For my money, this was the best part of the game. It still wasn’t flawless, but the momentum felt pretty good and I felt like I was heading toward something big. It was good to see that some of my choices paid off with various allies popping in to say “hello.”
Also, this is the moment where your choice of whether or not to help out the Archon’s rival comes to a head. Either you agreed to help the rival and he’d disable his ship so that he wouldn’t have to fight you, or you told him to frak off and to bring his worst. The sad thing about this is that I’ve played it both ways and in terms of how it affects your progress during this slog, I admit that I noticed no real difference. It ends up being another of those choices that could’ve had big ramifications in a sequel, but ended up not mattering much in this game.
Now that I think about it, the human ark crashing would have worked better as the midway point of the overall story.
@Shamus you say “the writer” but it’s multiple, and while a few of them did write a lot of dodgy lines here and there (“my face is tired” etc.) I can’t help but feel that when you say “the writer” you really should write the “lead writer” they either sucked, or was rarely working on this project, a good lead writer would have caught all these issues and tweaked/fixed them.
Unless game director or some upper management decided to make their lives hell for some stupid reasons (deadlines, budget, manpower, and other studios worked on andromeda AFAIK not “just” that one studio, some things where outsourced.)
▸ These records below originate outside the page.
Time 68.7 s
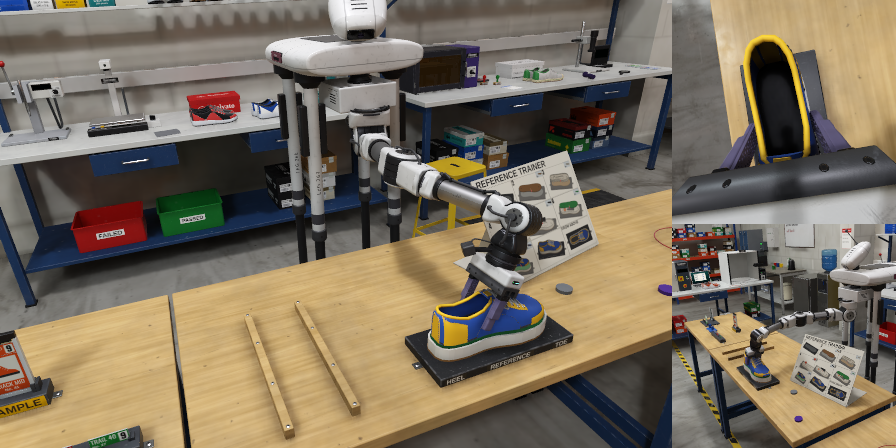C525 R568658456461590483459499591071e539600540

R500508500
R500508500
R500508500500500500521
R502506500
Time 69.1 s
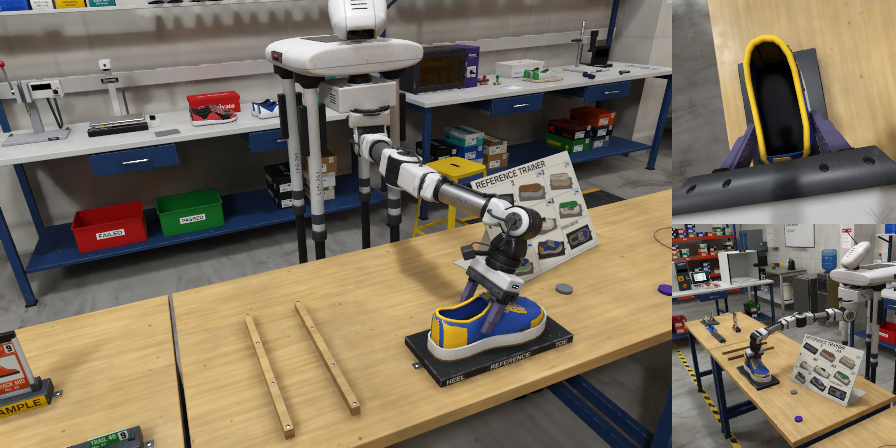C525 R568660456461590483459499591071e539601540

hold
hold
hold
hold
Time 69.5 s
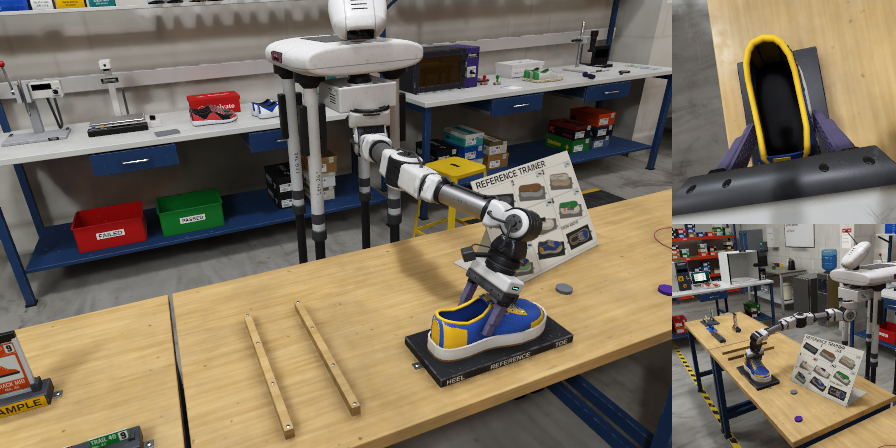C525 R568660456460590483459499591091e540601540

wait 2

He specifically uses “the writer” to avoid pointing fingers at any individual.
It’s very hard to tell who or what caused any particular issues when looking at a multi-year development cycle involving hundreds of people without any real insider information.
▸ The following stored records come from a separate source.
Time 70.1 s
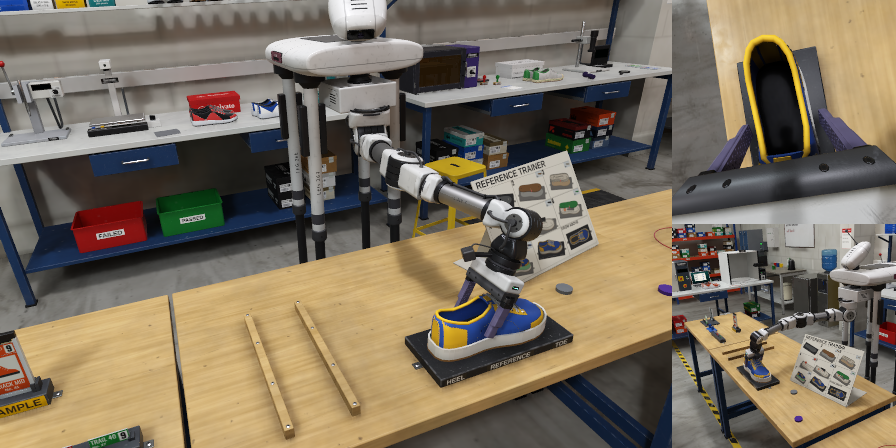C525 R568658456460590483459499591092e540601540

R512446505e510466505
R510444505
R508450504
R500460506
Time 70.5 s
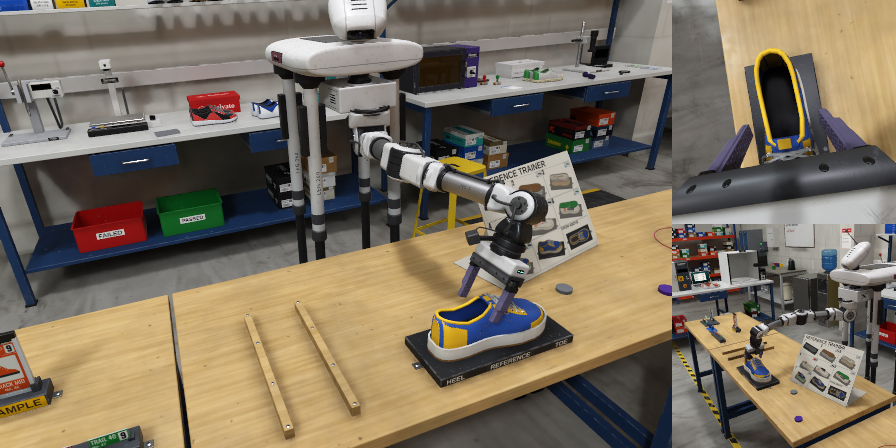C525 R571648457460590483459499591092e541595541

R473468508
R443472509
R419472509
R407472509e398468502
We can speculate and put the blame on any number of individuals, but we just don’t know enough to make any solid conclusions, and we’d probably end up arguing over how to distribute the blame for any number of issues. Which is pretty pointless, toxic, and almost certainly a waste of time.
I’m not entirely clear on why you’re driving ever. I mean, why do people in the Mass Effect universe still used wheeled vehicles at all? The mass effect is so ubiquitous and, presumably, so cheap that it’s used to power firearms, for heaven’s sake. All cars in Mass Effect should be Jetsons-style flying cars.
In this particular case, however, I’m sure that Ryder & Co. are driving to the final showdown rather flying because the developers have already implented a driving mini-game/mechanic rather than a flying mini-game/mechanic. (“We have one vehicle in this game. It’s stupid, but we’re gonna use it!”) Why they felt they needed a vehicular section here at the end at all I couldn’t tell you. For pacing’s sake, maybe? Because it was easier than showing the same thing in a cutscene? I dunno.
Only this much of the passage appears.